Bagaimana seharusnya masalah itu ditangani dan peran apa yang dapat diambil oleh
mahasiswa Jurusan Teknik Kimia Politeknik Negeri Bandung dalam penanganan masalah
tersebut?

Jawab :

Pencemaran limbah minyak terbagi menjadi dua, yaitu akut dan kronis. Pencemaran akut terjadi
karena jumlah tumpahan minyak dalam jumlah besar, masif, dan mendadak. Misalnya minyak di
laut tumpahan dari tanker, sumur dasar laut, industri oil and gas, atau pipa minyak bawah laut yang
pecah. Sedangkan pencemaran minyak yang kronis, terjadi karena tumpahan dalam jumlah yang
kecil tapi berkelanjutan dalam jangka waktu yang lama. Contohnya, buangan minyak ke muara-
muara sungai, kampung nelayan, dan ceceran BBM.
Tumpahan minyak di laut bisa memutus rantai makanan, bahkan pada akhirnya mencemari yang dimakan
manusia juga. Karena minyak itu walaupun sifatnya organik, bisa mengandung muatan logam, apalagi
produk minyak olahan. Sementara jika tumpahan minyak terjadi di darat atau tanah, akan mengakibatkan
hilangnya kesuburan tanah yang terpapar.
Penanganan tumpahan minyak di darat, untuk yang sifatnya akut dilakukan dengan cara mekanis,
mengambil lapisan minyak, jika yang tumpah minyak mentah. Lain halnya kalau yang tumpah produk
olahan minyak, yang langsung meresap ke dalam tanah, meski sebagian menguap ke udara. Namun, jika
tumpahan itu sifatnya kronis, baik minyak mentah maupun minyak olahan, dampaknya sama, akan
menghilangkan kesuburan tanah. Selain itu, ketika suhu meningkat, maka minyak yang ada di dalam tanah
akan terkonsolidasi dan muncul ke permukaan. Ketika suhu turun, minyak pun kembali ke dalam tanah.

Cara mengatasi pencemaran minyak dapat menggunakan proses bio, salah satunya dengan
alat Biodispersant. Jika jumlahnya cukup besar, tidak bisa diatasi dengan Biodispersant, maka
dilakukan melalui Land Farming, yaitu teknologi awal untuk Bioremediasi.
Pada minyak, juga terdapat unsur logam berat.
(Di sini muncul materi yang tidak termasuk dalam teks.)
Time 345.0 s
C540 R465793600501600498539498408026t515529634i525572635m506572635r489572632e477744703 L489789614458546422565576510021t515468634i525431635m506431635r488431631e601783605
Untuk menetralisir logam berat tersebut, tekniknya
akan berbeda-beda. Pada prinsipnya, logam berat harus disimpan, tekniknya disebutnya
‘Fitoremediasi’.
Untuk mengumpulkan minyak tumpah yang sifatnya kronis mencemari tanah, ada proses mekanik
kalau masih memungkinkan. Sebelumnya dilakukan mapping terlebih dahulu, untuk memetakan
pencemaran minyak yang akan ditanggulangi. Ada juga yang blocking di satu lokasi. Misalnya
total equivalence untuk Carbon syaratnya harus di bawah 1000 PPM (Part Per Mill). Ini kita
turunkan sehingga teknologinya menggunakan bakteri setempat yang sesuai dengan lingkungan,
tidak harmful tapi mampu memotong rantai karbon itu. Maka itulah dikembangkan
teknologi Land Farming. Land Farming adalah suatu metode di mana barang-barang yang
tercemar dikumpulkan, diproses dengan tanah yang ada, diberi bakteri, dan diaduk.
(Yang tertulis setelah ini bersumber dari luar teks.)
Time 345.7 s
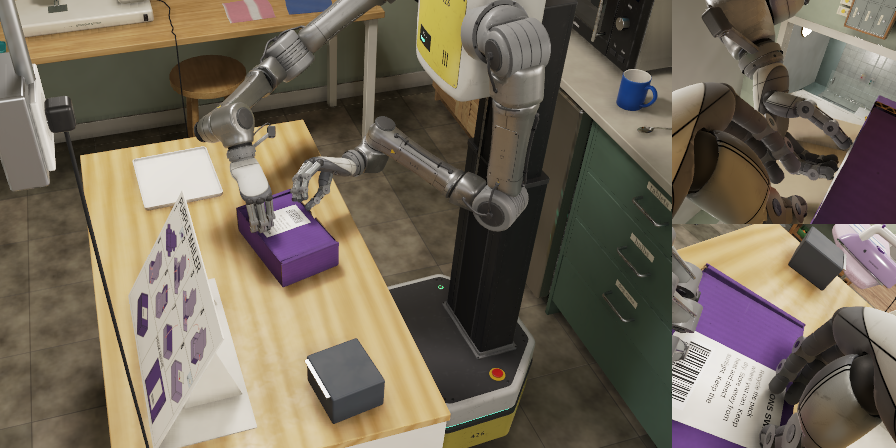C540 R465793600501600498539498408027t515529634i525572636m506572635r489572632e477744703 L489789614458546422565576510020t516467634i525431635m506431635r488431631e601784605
Kemudian untuk mempercepat proses dapat menggunakan Bioreactor, semua proses yang
dilakukan tanpa sentuhan tangan manusia, semuanya mesin. Cara kerjanya, limbah disedot, masuk
ke dalam tanker atau kontainer, lalu ‘diolah’, lalu dimasukkan ke kontainer berikutnya, dan mulai
proses anaerob. Kemudian ditambah beberapa jenis bakteri. Kemudian, masuk ke kontainer lain
untuk di-treatment. Tujuannya untuk menurunkan kadar Carbon dari 17.000 PPM atau berapapun,
tergantung kondisinya, sampai kadar Carbon-nya di bawah 1000 PPM. Total waktu yang
dibutuhkan adalah 21 hari. Bahkan hasil pengembangan terakhir, waktu yang diperlukan untuk
proses remediasi atau fitoremediasi hanya 14 hari. Output dari proses itu adalah pupuk.
Karenanya, teknologi itu disebut Blue Economy, tadi tidak boleh ada limbah atau zero waste.
Untuk membuktikan setelah dilakukan bioremediasi dan fitoremediasi pada lahan yang tercemar
minyak, dilakukan uji lab untuk mengukur Total Petro Hydrocarbon (TPH) pada tanah yang yang
sudah di-treatment, yang sebelumnya mencapai 50% atau lebih, menjadi hanya 1%. Kemudian, di
lahan itu ditanami beberapa jenis tanaman yang sangat rentan terhadap penurunan tingkat
kesuburan tanah. Hasilnya tanaman-tanaman itu bisa tumbuh dengan baik. Artinya, tingkat
kesuburan tanah yang sebelumnya tercemar minyak, sudah pulih.